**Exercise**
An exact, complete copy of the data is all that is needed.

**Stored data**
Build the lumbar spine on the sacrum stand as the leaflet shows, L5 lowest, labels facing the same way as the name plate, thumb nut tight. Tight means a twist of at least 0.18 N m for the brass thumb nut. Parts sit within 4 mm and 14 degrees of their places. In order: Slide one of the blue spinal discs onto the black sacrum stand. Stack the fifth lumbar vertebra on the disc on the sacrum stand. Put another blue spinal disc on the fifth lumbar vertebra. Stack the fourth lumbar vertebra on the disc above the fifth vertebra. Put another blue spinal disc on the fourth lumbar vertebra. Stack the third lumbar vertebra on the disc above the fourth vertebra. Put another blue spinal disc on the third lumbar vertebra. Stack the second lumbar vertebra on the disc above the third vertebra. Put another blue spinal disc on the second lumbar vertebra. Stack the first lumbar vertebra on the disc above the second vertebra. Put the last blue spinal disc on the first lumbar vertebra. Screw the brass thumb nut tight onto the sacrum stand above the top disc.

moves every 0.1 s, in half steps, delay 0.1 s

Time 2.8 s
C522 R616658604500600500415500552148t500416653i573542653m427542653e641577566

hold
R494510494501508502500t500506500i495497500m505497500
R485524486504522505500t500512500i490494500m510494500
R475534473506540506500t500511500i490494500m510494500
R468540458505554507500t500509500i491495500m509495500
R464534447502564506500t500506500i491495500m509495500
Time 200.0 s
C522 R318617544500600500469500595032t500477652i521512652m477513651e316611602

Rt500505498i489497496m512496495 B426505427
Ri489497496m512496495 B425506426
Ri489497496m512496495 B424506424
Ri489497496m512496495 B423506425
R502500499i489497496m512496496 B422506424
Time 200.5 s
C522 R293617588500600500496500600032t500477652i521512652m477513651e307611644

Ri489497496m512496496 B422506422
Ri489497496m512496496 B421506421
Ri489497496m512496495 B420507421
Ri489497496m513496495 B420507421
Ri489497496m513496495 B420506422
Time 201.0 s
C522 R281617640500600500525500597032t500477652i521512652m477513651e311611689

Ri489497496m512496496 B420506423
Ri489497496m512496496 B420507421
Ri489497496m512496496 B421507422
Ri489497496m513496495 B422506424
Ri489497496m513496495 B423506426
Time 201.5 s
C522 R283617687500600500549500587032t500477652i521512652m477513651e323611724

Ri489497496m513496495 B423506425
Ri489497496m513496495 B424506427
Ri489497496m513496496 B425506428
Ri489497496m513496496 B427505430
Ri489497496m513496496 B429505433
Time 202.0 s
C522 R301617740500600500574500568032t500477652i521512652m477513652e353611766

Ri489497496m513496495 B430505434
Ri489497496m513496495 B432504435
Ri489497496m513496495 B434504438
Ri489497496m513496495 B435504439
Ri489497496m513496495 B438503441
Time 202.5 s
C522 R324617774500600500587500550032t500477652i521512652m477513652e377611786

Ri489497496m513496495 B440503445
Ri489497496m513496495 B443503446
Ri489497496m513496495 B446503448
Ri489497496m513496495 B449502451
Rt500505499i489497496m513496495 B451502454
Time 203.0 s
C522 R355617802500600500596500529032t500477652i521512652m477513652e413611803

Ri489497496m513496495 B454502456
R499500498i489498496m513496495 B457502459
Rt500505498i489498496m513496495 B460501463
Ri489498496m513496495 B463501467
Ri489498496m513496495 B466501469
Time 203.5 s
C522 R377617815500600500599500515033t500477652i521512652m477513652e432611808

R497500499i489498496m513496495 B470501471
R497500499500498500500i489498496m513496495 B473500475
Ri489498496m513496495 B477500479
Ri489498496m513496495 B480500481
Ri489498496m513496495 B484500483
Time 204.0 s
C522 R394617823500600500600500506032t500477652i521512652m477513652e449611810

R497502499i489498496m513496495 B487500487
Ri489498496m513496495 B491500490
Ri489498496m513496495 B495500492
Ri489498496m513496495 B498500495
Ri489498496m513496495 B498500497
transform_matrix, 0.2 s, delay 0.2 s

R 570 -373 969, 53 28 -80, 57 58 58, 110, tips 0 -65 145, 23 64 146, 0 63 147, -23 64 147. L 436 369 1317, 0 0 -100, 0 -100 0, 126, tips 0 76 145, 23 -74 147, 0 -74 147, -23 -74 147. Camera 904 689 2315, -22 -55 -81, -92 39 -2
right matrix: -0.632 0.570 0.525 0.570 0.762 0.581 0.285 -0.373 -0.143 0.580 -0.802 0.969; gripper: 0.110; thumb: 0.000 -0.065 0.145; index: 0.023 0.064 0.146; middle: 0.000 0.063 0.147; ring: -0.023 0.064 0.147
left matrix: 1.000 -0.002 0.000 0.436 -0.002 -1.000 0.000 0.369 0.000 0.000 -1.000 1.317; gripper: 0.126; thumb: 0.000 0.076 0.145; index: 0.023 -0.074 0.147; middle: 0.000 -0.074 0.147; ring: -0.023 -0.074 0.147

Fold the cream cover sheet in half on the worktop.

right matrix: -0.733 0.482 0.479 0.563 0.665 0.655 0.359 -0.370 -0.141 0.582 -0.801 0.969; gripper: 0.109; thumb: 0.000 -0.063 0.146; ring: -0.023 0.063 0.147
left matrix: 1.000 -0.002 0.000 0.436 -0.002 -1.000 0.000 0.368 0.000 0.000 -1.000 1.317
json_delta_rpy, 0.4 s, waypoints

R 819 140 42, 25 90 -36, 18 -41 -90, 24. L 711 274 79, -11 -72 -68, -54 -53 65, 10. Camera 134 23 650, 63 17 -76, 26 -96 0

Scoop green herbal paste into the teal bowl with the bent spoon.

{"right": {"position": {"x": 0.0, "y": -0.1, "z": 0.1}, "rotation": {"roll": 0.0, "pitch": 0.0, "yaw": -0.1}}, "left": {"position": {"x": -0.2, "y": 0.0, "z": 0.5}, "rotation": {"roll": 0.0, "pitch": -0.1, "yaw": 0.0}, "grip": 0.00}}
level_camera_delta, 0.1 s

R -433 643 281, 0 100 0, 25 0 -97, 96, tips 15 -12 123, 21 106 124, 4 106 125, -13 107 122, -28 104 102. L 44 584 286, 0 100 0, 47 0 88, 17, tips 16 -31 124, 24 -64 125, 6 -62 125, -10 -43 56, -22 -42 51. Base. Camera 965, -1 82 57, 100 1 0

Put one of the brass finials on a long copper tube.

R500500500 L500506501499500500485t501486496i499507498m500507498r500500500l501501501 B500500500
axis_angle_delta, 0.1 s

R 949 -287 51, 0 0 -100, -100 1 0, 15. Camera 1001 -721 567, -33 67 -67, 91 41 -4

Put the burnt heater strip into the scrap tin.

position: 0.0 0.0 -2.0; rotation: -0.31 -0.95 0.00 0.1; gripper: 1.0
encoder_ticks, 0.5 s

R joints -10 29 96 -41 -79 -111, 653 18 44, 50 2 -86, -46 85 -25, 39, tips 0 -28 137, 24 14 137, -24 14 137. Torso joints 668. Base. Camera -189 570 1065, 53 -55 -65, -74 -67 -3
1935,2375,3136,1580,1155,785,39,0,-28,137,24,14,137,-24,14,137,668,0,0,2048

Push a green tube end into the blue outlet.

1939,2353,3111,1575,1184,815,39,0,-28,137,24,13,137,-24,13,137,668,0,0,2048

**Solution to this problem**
Build the lumbar spine on the sacrum stand as the leaflet shows, L5 lowest, labels facing the same way as the name plate, thumb nut tight. Tight means a twist of at least 0.18 N m for the brass thumb nut. Parts sit within 4 mm and 14 degrees of their places. In order: Slide one of the blue spinal discs onto the black sacrum stand. Stack the fifth lumbar vertebra on the disc on the sacrum stand. Put another blue spinal disc on the fifth lumbar vertebra. Stack the fourth lumbar vertebra on the disc above the fifth vertebra. Put another blue spinal disc on the fourth lumbar vertebra. Stack the third lumbar vertebra on the disc above the fourth vertebra. Put another blue spinal disc on the third lumbar vertebra. Stack the second lumbar vertebra on the disc above the third vertebra. Put another blue spinal disc on the second lumbar vertebra. Stack the first lumbar vertebra on the disc above the second vertebra. Put the last blue spinal disc on the first lumbar vertebra. Screw the brass thumb nut tight onto the sacrum stand above the top disc.

moves every 0.1 s, in half steps, delay 0.1 s

Time 2.8 s
C522 R616658604500600500415500552148t500416653i573542653m427542653e641577566

hold
R494510494501508502500t500506500i495497500m505497500
R485524486504522505500t500512500i490494500m510494500
R475534473506540506500t500511500i490494500m510494500
R468540458505554507500t500509500i491495500m509495500
R464534447502564506500t500506500i491495500m509495500
Time 200.0 s
C522 R318617544500600500469500595032t500477652i521512652m477513651e316611602

Rt500505498i489497496m512496495 B426505427
Ri489497496m512496495 B425506426
Ri489497496m512496495 B424506424
Ri489497496m512496495 B423506425
R502500499i489497496m512496496 B422506424
Time 200.5 s
C522 R293617588500600500496500600032t500477652i521512652m477513651e307611644

Ri489497496m512496496 B422506422
Ri489497496m512496496 B421506421
Ri489497496m512496495 B420507421
Ri489497496m513496495 B420507421
Ri489497496m513496495 B420506422
Time 201.0 s
C522 R281617640500600500525500597032t500477652i521512652m477513651e311611689

Ri489497496m512496496 B420506423
Ri489497496m512496496 B420507421
Ri489497496m512496496 B421507422
Ri489497496m513496495 B422506424
Ri489497496m513496495 B423506426
Time 201.5 s
C522 R283617687500600500549500587032t500477652i521512652m477513651e323611724

Ri489497496m513496495 B423506425
Ri489497496m513496495 B424506427
Ri489497496m513496496 B425506428
Ri489497496m513496496 B427505430
Ri489497496m513496496 B429505433
Time 202.0 s
C522 R301617740500600500574500568032t500477652i521512652m477513652e353611766

Ri489497496m513496495 B430505434
Ri489497496m513496495 B432504435
Ri489497496m513496495 B434504438
Ri489497496m513496495 B435504439
Ri489497496m513496495 B438503441
Time 202.5 s
C522 R324617774500600500587500550032t500477652i521512652m477513652e377611786

Ri489497496m513496495 B440503445
Ri489497496m513496495 B443503446
Ri489497496m513496495 B446503448
Ri489497496m513496495 B449502451
Rt500505499i489497496m513496495 B451502454
Time 203.0 s
C522 R355617802500600500596500529032t500477652i521512652m477513652e413611803

Ri489497496m513496495 B454502456
R499500498i489498496m513496495 B457502459
Rt500505498i489498496m513496495 B460501463
Ri489498496m513496495 B463501467
Ri489498496m513496495 B466501469
Time 203.5 s
C522 R377617815500600500599500515033t500477652i521512652m477513652e432611808

R497500499i489498496m513496495 B470501471
R497500499500498500500i489498496m513496495 B473500475
Ri489498496m513496495 B477500479
Ri489498496m513496495 B480500481
Ri489498496m513496495 B484500483
Time 204.0 s
C522 R394617823500600500600500506032t500477652i521512652m477513652e449611810

R497502499i489498496m513496495 B487500487
Ri489498496m513496495 B491500490
Ri489498496m513496495 B495500492
Ri489498496m513496495 B498500495
Ri489498496m513496495 B498500497
transform_matrix, 0.2 s, delay 0.2 s

R 570 -373 969, 53 28 -80, 57 58 58, 110, tips 0 -65 145, 23 64 146, 0 63 147, -23 64 147. L 436 369 1317, 0 0 -100, 0 -100 0, 126, tips 0 76 145, 23 -74 147, 0 -74 147, -23 -74 147. Camera 904 689 2315, -22 -55 -81, -92 39 -2
right matrix: -0.632 0.570 0.525 0.570 0.762 0.581 0.285 -0.373 -0.143 0.580 -0.802 0.969; gripper: 0.110; thumb: 0.000 -0.065 0.145; index: 0.023 0.064 0.146; middle: 0.000 0.063 0.147; ring: -0.023 0.064 0.147
left matrix: 1.000 -0.002 0.000 0.436 -0.002 -1.000 0.000 0.369 0.000 0.000 -1.000 1.317; gripper: 0.126; thumb: 0.000 0.076 0.145; index: 0.023 -0.074 0.147; middle: 0.000 -0.074 0.147; ring: -0.023 -0.074 0.147

Fold the cream cover sheet in half on the worktop.

right matrix: -0.733 0.482 0.479 0.563 0.665 0.655 0.359 -0.370 -0.141 0.582 -0.801 0.969; gripper: 0.109; thumb: 0.000 -0.063 0.146; ring: -0.023 0.063 0.147
left matrix: 1.000 -0.002 0.000 0.436 -0.002 -1.000 0.000 0.368 0.000 0.000 -1.000 1.317
json_delta_rpy, 0.4 s, waypoints

R 819 140 42, 25 90 -36, 18 -41 -90, 24. L 711 274 79, -11 -72 -68, -54 -53 65, 10. Camera 134 23 650, 63 17 -76, 26 -96 0

Scoop green herbal paste into the teal bowl with the bent spoon.

{"right": {"position": {"x": 0.0, "y": -0.1, "z": 0.1}, "rotation": {"roll": 0.0, "pitch": 0.0, "yaw": -0.1}}, "left": {"position": {"x": -0.2, "y": 0.0, "z": 0.5}, "rotation": {"roll": 0.0, "pitch": -0.1, "yaw": 0.0}, "grip": 0.00}}
level_camera_delta, 0.1 s

R -433 643 281, 0 100 0, 25 0 -97, 96, tips 15 -12 123, 21 106 124, 4 106 125, -13 107 122, -28 104 102. L 44 584 286, 0 100 0, 47 0 88, 17, tips 16 -31 124, 24 -64 125, 6 -62 125, -10 -43 56, -22 -42 51. Base. Camera 965, -1 82 57, 100 1 0

Put one of the brass finials on a long copper tube.

R500500500 L500506501499500500485t501486496i499507498m500507498r500500500l501501501 B500500500
axis_angle_delta, 0.1 s

R 949 -287 51, 0 0 -100, -100 1 0, 15. Camera 1001 -721 567, -33 67 -67, 91 41 -4

Put the burnt heater strip into the scrap tin.

position: 0.0 0.0 -2.0; rotation: -0.31 -0.95 0.00 0.1; gripper: 1.0
encoder_ticks, 0.5 s

R joints -10 29 96 -41 -79 -111, 653 18 44, 50 2 -86, -46 85 -25, 39, tips 0 -28 137, 24 14 137, -24 14 137. Torso joints 668. Base. Camera -189 570 1065, 53 -55 -65, -74 -67 -3
1935,2375,3136,1580,1155,785,39,0,-28,137,24,14,137,-24,14,137,668,0,0,2048

Push a green tube end into the blue outlet.

1939,2353,3111,1575,1184,815,39,0,-28,137,24,13,137,-24,13,137,668,0,0,2048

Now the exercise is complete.